This is the 2023 Auditory EEG challenge, which is now finished. If you are looking for the most recent challenge, go to the 2024 ICASSP Auditory EEG challenge codebase.

Auditory-eeg-challenge-2023-code

This is the codebase for the 2023 ICASSP Auditory EEG challenge. This codebase contains baseline models and code to preprocess stimuli for both tasks.

Prerequisites

Python >= 3.6

General setup

Steps to get a working setup:

1. Clone this repository and install the requirements.txt

# Clone this repository
git clone https://github.com/exporl/auditory-eeg-challenge-2023-code

# Go to the root folder
cd auditory-eeg-challenge-2023-code

# Optional: install a virtual environment
python3 -m venv venv # Optional
source venv/bin/activate # Optional

# Install requirements.txt
python3 -m install requirements.txt

You will need a password, which you will receive when you register. The folder contains multiple folders (and zip files containing the same data as their corresponding folders). For bulk downloading, we recommend using the zip files, as there is a bug in Onedrive when it has to zip files >= 4GB resulting in "corrupt" zip archives.

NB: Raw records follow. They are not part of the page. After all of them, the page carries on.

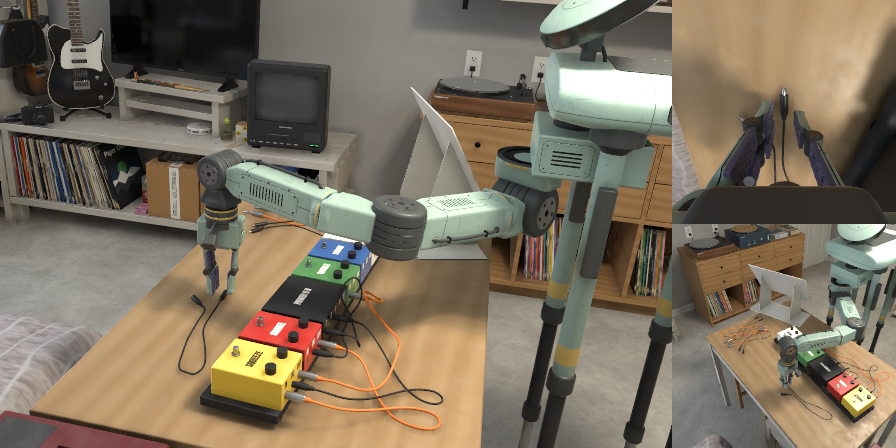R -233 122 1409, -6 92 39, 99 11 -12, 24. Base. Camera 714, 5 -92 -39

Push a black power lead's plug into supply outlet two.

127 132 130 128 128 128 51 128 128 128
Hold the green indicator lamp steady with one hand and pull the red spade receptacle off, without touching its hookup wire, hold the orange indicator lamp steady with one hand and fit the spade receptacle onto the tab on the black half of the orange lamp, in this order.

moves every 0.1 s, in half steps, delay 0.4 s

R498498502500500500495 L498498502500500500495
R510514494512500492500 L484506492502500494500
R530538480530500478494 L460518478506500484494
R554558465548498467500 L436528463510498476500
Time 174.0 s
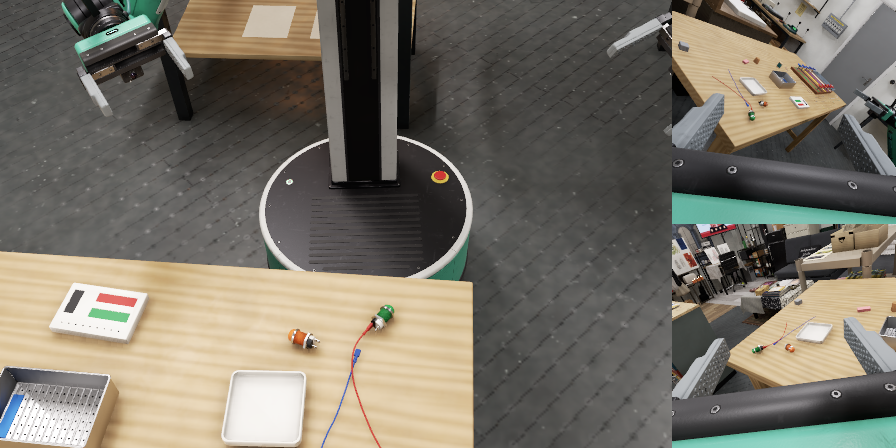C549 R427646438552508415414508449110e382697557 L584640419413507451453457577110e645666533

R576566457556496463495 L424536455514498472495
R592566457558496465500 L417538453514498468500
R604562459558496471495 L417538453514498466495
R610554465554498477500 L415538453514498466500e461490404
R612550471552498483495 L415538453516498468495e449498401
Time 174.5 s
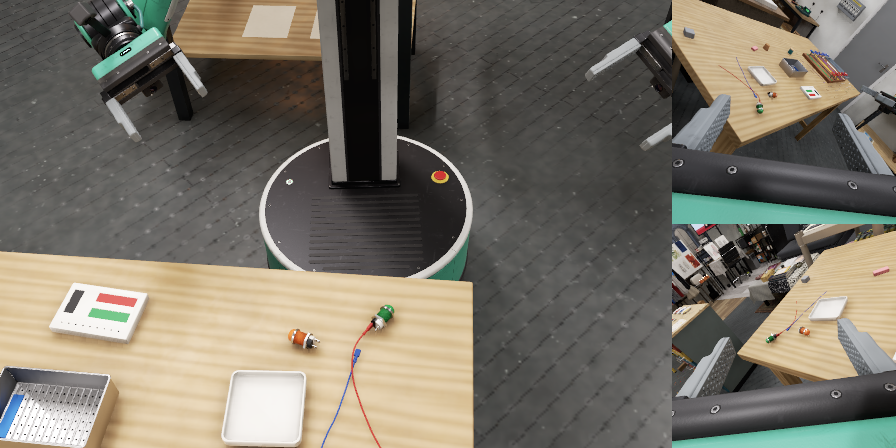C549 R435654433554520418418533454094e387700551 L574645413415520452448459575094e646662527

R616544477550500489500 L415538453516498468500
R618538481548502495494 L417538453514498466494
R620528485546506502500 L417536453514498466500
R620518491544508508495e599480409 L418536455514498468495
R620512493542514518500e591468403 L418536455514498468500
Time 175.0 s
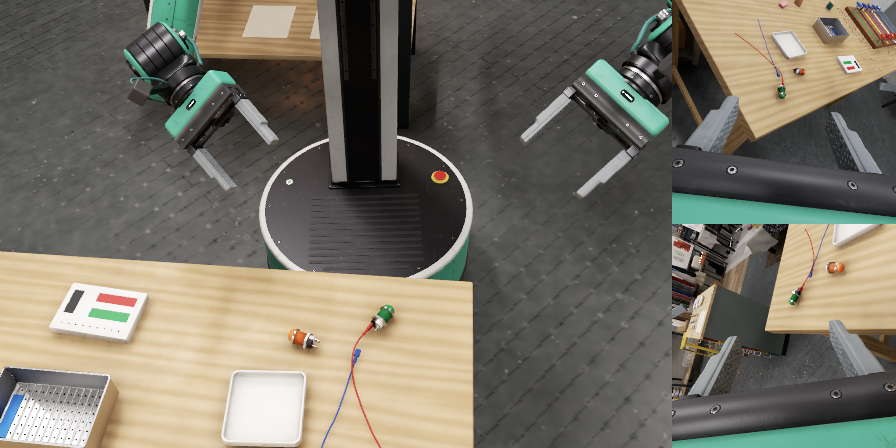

  1. split_data(.zip) contains already preprocessed, split and normalized data; ready for model training/evaluation. If you want to get started quickly, you can opt to only download this folder/zipfile.

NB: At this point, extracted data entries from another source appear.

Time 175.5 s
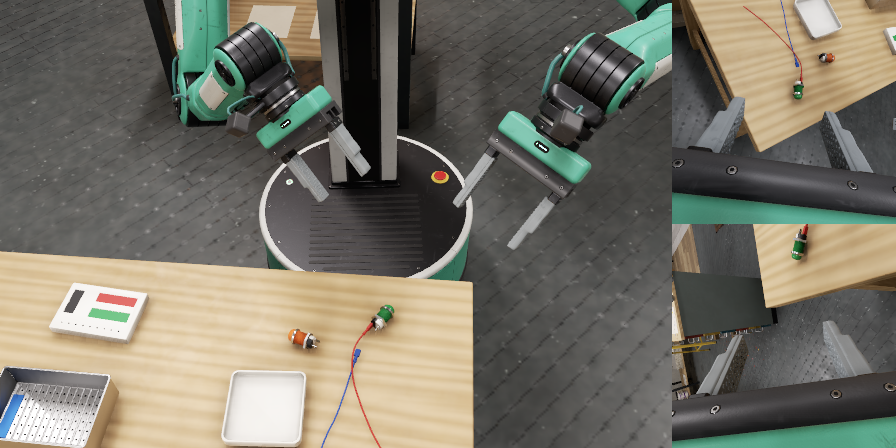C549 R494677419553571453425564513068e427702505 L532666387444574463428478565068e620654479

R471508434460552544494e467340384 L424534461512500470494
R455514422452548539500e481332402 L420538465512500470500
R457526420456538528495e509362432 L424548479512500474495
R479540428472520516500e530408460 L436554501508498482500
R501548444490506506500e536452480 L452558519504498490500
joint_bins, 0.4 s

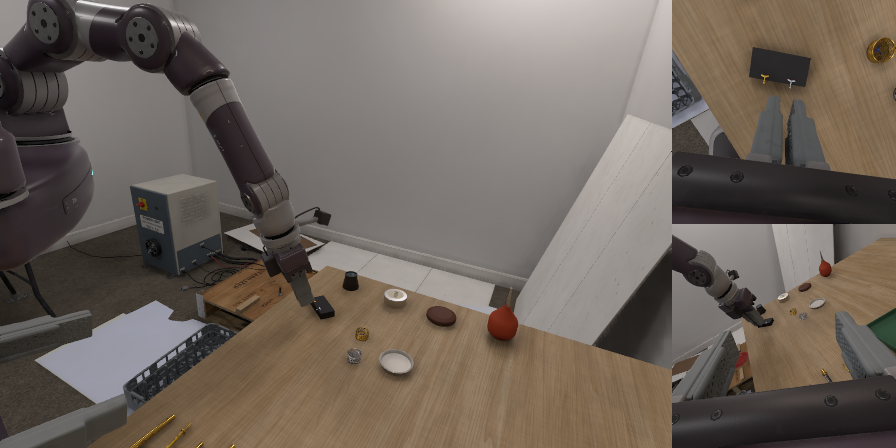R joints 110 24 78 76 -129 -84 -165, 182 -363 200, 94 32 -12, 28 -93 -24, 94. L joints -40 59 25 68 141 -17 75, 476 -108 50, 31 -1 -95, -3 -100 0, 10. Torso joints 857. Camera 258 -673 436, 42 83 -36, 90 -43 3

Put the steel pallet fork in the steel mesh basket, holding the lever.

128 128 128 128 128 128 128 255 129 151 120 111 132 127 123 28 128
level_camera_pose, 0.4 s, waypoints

  2. preprocessed_eeg(.zip) and preprocessed_stimuli(.zip) contain preprocessed EEG and stimuli files (envelope and mel features) respectively. At this stage data is not yet split into different sets and normalized. To go from this to the data in split_data, you will have to run the speech_features.py script (task1_match_mismatch/create_data/speech_features.py for task 1 and task2_regression/create_data/speech_features.py for task 2).

  3. raw_eeg(.zip) and stimuli(.zip) contain the raw EEG and stimuli files. If you want to process the stimuli files, you can run split_and_normalize.py ((task1_match_mismatch/create_data/split_and_normalize.py for task 1 and task2_regression/create_data/split_and_normalize.py for task 2). The processed stimuli files will be stored in the processed_stimuli folder. Currently, no preprocessing code is made available to preprocess EEG, so you will have to write your own implementation or use the precomputed processed_eeg folder.

Make sure to download/unzip these folders into the same folder (e.g. challenge_folder_task1) for each task. Note that it is possible to use the same preprocessed (and split) dataset for both task 1 and task 2, but it is not required.

data_diagram

3. Adjust the config.json accordingly

Each task has a config.json defining the folder names and structure for the data (i.e. task1_match_mismatch/util/config.json and task2_regression/util/config.json). Adjust dataset_folder in the config.json file from null to the absolute path to the folder containing all data (The challenge_folder_task_1 from the previous point).

OK, you should be all setup now!

Running the tasks

Each task has already some ready-to-go experiments files defined to give you a baseline and make you acquainted with the problem. The experiment files live in the experiment subfolder for each task. The training log, best model and evaluation results will be stored in a folder called results_{experiment_name}.

Task1: Match-mismatch

By running task1_match_mismatch/experiments/dilated_convolutional_model.py, you can train the dilated convolutional model introduced by Accou et al. (2021a) and (2021b).

Other models you might find interesting are Decheveigné et al (2021), Monesi et al. (2020), Monesi et al. (2021),….

Task2: Regression (reconstructing envelope from EEG)

By running task2_regression/experiments/linear_baseline.py, you can train and evaluate a simple linear baseline model with Pearson correlation as a loss function, similar to the baseline model used in Accou et al (2022).

By running task2_regression/experiments/vlaai.py, you can train/evaluate the VLAAI model as proposed by Accou et al (2022). You can find a pre-trained model at VLAAI's github page.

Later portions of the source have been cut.